You can reference which configuration file to use directly with the `--talosconfig` parameter:

```sh theme={null}
  talosctl --talosconfig=./talosconfig \
    --nodes 192.168.0.2 version
```

However, `talosctl` comes with tooling to help you integrate and merge this configuration into the default `talosctl` configuration file.
This is done with the `merge` option.

```sh theme={null}
  talosctl config merge ./talosconfig
```

This will merge your new `talosconfig` into the default configuration file (`$XDG_CONFIG_HOME/talos/config.yaml`), creating it if necessary.
Like Kubernetes, the `talosconfig` configuration files has multiple "contexts" which correspond to multiple clusters.
The `<cluster-name>` you chose above will be used as the context name.

## Kubernetes Bootstrap

Bootstrapping your Kubernetes cluster by simply calling the `bootstrap` command against any of your control plane nodes (or the loadbalancer, if used for the Talos API endpoint).:

```sh theme={null}
  talosctl bootstrap --nodes 192.168.0.2
```

> The bootstrap operation should only be called **ONCE** and only on a **SINGLE** control plane node!

At this point, Talos will form an `etcd` cluster, generate all of the core Kubernetes assets, and start the Kubernetes control plane components.

After a few moments, you will be able to download your Kubernetes client configuration and get started:

```sh theme={null}
  talosctl kubeconfig
```

Running this command will add (merge) you new cluster into your local Kubernetes configuration.

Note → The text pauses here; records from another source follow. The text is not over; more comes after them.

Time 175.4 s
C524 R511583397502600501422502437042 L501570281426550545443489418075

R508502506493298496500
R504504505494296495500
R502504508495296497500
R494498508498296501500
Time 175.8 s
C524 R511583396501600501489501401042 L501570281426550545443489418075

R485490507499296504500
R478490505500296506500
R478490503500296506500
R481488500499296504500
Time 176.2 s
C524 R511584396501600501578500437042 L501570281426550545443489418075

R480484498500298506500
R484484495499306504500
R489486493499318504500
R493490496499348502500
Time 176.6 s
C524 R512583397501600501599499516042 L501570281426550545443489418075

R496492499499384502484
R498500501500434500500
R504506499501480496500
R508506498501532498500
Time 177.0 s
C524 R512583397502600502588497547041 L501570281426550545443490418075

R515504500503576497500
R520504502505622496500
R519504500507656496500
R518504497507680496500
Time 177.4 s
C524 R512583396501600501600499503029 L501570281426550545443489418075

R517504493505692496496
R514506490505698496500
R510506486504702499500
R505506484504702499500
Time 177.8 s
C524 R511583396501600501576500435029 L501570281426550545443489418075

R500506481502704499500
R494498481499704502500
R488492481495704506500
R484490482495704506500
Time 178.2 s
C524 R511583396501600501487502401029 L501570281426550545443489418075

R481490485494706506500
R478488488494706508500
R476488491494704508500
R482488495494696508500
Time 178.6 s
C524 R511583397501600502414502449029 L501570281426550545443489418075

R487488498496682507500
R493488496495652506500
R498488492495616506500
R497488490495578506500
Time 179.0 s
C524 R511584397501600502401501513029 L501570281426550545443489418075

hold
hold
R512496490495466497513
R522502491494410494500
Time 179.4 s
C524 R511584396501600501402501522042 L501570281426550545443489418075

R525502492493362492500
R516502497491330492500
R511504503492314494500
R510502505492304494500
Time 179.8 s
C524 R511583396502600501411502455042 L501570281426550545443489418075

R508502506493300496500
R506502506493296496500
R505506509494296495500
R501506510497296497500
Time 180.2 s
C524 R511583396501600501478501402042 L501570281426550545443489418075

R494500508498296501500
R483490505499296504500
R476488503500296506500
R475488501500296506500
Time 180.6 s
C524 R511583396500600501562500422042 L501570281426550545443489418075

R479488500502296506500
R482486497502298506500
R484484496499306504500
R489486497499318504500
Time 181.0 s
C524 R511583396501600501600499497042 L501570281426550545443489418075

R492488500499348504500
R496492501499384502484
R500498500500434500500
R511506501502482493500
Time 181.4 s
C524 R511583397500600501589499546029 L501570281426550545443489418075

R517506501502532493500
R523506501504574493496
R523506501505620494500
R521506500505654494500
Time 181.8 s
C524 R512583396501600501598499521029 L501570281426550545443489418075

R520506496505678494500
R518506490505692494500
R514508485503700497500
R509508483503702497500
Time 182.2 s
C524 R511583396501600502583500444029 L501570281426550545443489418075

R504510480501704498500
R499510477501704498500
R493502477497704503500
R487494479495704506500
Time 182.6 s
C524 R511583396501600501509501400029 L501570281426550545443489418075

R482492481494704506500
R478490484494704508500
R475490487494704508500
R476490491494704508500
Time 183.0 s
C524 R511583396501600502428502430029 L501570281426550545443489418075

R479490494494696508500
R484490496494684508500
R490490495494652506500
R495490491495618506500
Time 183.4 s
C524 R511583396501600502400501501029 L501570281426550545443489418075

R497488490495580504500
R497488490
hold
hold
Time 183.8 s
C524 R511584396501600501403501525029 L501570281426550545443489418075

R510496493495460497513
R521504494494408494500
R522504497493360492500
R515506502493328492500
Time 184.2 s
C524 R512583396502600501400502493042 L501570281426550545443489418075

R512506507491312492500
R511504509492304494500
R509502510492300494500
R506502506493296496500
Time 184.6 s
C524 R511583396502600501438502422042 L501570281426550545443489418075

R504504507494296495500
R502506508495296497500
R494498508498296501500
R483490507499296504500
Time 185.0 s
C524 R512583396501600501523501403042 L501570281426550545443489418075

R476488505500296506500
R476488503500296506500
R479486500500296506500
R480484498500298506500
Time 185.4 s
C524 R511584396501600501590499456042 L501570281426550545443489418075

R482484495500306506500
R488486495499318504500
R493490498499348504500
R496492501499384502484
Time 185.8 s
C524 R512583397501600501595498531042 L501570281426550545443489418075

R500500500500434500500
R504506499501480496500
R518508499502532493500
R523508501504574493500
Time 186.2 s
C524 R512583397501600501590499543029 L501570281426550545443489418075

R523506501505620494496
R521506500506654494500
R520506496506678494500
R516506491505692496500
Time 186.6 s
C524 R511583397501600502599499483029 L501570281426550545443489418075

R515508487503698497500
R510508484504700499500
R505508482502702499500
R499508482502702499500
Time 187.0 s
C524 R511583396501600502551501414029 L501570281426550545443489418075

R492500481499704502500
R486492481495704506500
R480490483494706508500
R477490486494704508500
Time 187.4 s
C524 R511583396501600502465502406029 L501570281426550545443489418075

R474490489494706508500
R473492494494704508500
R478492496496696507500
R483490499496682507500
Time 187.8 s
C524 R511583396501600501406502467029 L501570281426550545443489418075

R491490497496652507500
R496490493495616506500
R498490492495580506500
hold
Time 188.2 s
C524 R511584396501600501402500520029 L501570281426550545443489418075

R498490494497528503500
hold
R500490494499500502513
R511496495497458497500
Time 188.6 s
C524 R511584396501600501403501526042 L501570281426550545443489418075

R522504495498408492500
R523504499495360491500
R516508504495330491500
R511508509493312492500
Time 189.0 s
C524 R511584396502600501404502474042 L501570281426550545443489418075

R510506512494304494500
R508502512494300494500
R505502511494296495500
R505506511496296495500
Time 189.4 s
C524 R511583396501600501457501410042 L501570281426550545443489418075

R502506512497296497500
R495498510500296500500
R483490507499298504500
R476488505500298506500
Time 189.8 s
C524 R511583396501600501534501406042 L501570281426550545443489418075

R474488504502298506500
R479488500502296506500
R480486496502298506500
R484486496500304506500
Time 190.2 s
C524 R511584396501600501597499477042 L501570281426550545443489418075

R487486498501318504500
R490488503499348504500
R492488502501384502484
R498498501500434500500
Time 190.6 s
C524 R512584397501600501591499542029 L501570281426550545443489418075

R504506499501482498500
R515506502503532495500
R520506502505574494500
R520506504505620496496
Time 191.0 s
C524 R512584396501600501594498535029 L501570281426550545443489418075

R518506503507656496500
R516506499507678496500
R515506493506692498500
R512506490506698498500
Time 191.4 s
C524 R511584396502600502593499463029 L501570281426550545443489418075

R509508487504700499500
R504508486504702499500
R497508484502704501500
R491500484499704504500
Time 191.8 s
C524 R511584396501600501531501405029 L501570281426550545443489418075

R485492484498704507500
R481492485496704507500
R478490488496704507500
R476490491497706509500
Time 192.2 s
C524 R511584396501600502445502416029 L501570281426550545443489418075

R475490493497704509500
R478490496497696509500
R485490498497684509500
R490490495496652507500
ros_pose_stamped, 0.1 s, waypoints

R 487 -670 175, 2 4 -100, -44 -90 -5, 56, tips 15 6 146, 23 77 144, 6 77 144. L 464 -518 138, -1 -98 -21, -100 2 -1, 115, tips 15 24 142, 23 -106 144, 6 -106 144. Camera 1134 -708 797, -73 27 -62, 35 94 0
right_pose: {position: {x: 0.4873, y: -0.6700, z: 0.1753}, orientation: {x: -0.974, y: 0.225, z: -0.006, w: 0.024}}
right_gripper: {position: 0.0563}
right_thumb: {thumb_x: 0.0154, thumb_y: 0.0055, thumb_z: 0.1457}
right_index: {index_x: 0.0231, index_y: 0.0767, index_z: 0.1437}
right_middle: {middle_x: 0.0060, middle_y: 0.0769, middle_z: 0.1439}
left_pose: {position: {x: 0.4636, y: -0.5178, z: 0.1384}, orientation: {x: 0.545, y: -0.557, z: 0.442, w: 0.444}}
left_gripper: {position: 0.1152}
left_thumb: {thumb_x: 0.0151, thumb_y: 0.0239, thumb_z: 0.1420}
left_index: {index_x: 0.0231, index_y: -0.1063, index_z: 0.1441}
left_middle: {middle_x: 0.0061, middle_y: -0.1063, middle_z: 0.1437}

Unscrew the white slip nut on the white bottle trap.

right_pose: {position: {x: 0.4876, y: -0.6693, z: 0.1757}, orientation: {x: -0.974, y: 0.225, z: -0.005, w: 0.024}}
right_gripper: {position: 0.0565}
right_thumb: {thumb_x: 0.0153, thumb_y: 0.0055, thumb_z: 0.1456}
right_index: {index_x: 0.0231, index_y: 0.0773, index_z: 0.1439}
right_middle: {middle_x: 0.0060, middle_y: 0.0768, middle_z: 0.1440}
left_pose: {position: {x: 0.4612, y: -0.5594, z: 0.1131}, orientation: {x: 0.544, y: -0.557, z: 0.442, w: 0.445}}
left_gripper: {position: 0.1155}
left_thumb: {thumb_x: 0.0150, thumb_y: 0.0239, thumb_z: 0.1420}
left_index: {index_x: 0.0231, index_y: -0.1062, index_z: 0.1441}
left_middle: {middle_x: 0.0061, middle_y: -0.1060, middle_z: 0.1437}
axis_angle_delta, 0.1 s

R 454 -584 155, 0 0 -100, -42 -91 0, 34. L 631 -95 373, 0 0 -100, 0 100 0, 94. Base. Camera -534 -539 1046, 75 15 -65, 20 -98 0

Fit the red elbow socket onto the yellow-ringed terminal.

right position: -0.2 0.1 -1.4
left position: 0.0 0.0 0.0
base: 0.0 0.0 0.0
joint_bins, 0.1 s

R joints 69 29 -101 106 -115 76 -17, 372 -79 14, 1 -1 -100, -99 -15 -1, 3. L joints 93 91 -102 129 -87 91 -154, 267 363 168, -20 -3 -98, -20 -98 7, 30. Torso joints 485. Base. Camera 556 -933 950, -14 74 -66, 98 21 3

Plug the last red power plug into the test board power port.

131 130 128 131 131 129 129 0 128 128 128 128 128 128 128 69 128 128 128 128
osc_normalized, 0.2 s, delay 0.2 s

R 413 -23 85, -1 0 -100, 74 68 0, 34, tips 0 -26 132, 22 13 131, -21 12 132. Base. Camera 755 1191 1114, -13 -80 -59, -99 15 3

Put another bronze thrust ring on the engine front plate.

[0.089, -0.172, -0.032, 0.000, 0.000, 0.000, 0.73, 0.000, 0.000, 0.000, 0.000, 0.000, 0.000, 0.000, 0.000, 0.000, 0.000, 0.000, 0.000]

If you would prefer the configuration to *not* be merged into your default Kubernetes configuration file, pass in a filename:

```sh theme={null}
  talosctl kubeconfig alternative-kubeconfig
```

You should now be able to connect to Kubernetes and see your nodes:

```sh theme={null}
  kubectl get nodes
```

And use talosctl to explore your cluster:

```sh theme={null}
  talosctl -n <NODEIP> dashboard
```

For a list of all the commands and operations that `talosctl` provides, see the [CLI reference](../reference/cli).